1. A cap for a double container comprising a flexible outer container and an inner bag for containing the contents with a space between said outer container and said inner bag and having in the neck thereof a ventilation hole interconnecting with said space, wherein:

the cap is composed of a main cap which has a flow opening and is fixedly fitted on the neck of said double container and a nozzle cap which has a discharge outlet and is slidably fitted on said main cap, and

the cap has a flow passage switching means for opening and shutting the flow passage of the contents from said flow opening to said discharge outlet by sliding movement of said nozzle cap on said main cap, and a ventilation passage switching means for opening and shutting the ventilation passage from said ventilation hole to open air outside said double container by said sliding movement,

such that said sliding movement makes a switch between a state with said flow passage shut and said ventilation passage open and a state with said flow passage open and said ventilation passage shut.

2. The cap for a double container according to claim 1, wherein the contents contained in said inner bag contain a component which decomposes to generate gas, and said inner bag has permeability to decomposition gas generated by said component.

3. The cap for a double container according to claim 1, wherein said ventilation passage is formed from said ventilation hole covered with said main cap to outside open air through said main cap, and said ventilation passage switching means is to make a switch by said sliding movement between a tight-fit state and a loose-fit state of the inner peripheral surface of the lower end of said nozzle cap to the outer peripheral surface of said main cap thereby to shut or open said ventilation passage.

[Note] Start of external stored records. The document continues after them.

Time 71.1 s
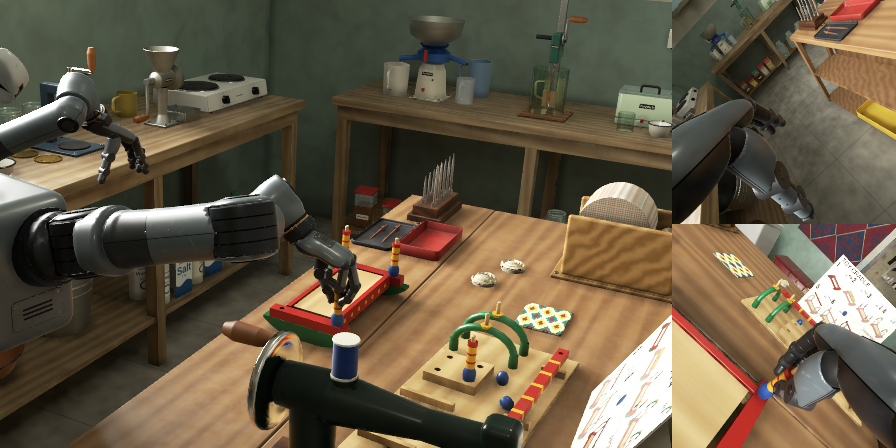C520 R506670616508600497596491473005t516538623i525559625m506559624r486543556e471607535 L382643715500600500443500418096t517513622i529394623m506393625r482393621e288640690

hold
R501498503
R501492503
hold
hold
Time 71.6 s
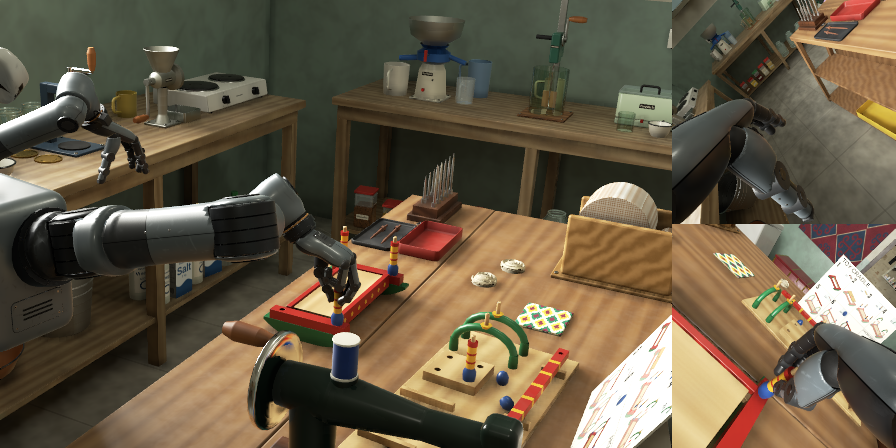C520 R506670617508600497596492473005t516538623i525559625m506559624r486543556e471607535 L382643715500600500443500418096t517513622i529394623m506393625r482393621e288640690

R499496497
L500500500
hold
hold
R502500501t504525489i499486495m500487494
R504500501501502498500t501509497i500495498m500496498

4. The cap for a double container according to claim 1, wherein said ventilation hole is made below said main cap, said ventilation passage is formed from said ventilation hole to outside open air, and said ventilation passage switching means is capable of making a switch by said sliding movement in the state of tight contact of the inner peripheral surface of the lower end of said nozzle cap with the outer peripheral surface of said neck below said ventilation hole and thereby opening and shutting said ventilation passage.

5. The cap for a double container according to claim 2, wherein said ventilation passage is formed from said ventilation hole covered with said main cap to outside open air through said main cap, and said ventilation passage switching means is to make a switch by said sliding movement between a tight-fit state and a loose-fit state of the inner peripheral surface of the lower end of said nozzle cap to the outer peripheral surface of said main cap thereby to shut or open said ventilation passage.

6. The cap for a double container according to claim 2, wherein said ventilation hole is made below said main cap, said ventilation passage is formed from said ventilation hole to outside open air, and said ventilation passage switching means is capable of making a switch by said sliding movement in the state of tight contact of the inner peripheral surface of the lower end of said nozzle cap with the outer peripheral surface of said neck below said ventilation hole and thereby opening and shutting said ventilation passage.